LANSING, Mich. (WLNS) — For Michael McKissic, Juneteenth helps him keep in mind his father, Lonnie McKissic, who endured an immense quantity of racism throughout the 60s as the primary Black contractor in Lansing.
“We’re building a house, and a guy drove up the driveway. He says, ‘How are you doing?’ He introduces himself to my dad. He says, ‘Listen. The community is talking, and they’re saying, “There is a Black man constructing a home out right here. We must always cease him.”’ The white gentleman. He was warning my dad,” stated McKissic.
Michael McKissic. (WLNS)
Though Lonnie confronted discrimination from many different contractors and inspectors, it didn’t cease him from doing what he beloved.

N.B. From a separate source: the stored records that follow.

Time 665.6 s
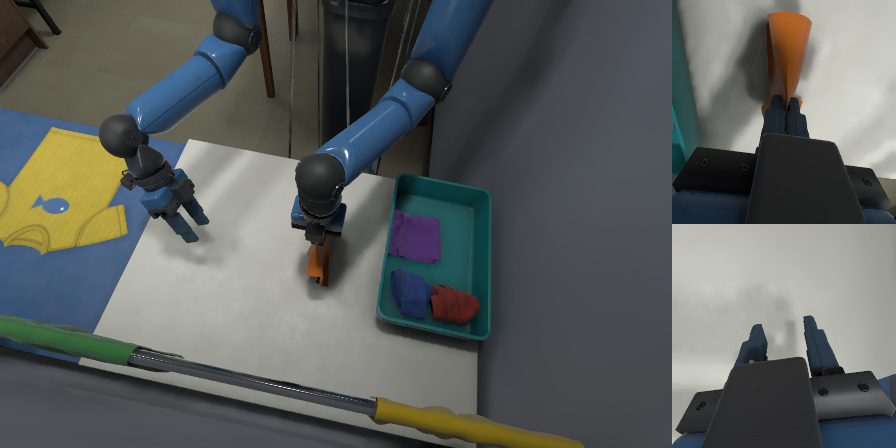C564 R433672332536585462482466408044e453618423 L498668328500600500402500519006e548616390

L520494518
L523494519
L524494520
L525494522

“Everybody has these heroes in their life,” stated McKissic. “My father was my hero, for sure.”
Lonnie constructed many buildings round Lansing, together with church buildings and houses.

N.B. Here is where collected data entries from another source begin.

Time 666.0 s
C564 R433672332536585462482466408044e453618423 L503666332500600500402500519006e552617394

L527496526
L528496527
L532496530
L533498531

Rising up throughout segregation, McKissic discovered the exhausting reality concerning the historical past of slavery and racism from his different family members.

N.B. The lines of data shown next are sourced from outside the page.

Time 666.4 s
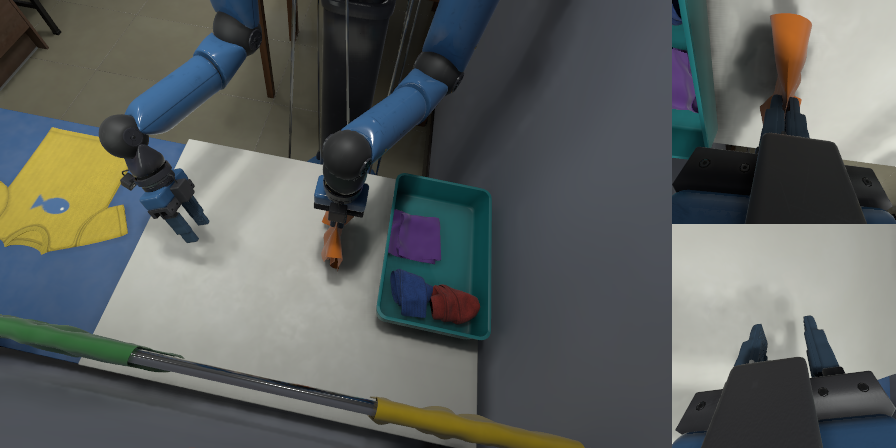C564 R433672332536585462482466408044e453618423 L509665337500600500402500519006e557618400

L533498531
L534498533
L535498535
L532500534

“My grandmother, her mom, was a slave. She actually witnessed her neighbors being pulled out of their home and being held on a tree in the neighborhood,” stated McKissic.
After studying about such a tragedy, McKissic says celebrating Juneteenth is greater than only a vacation; it’s historical past.
“People say, ‘Why are you always celebrating something that’s in the past?’ You know, my granddaughter, my grandkids,” said McKissic. “I want them to know that this is what happened back then. So that we won’t forget.”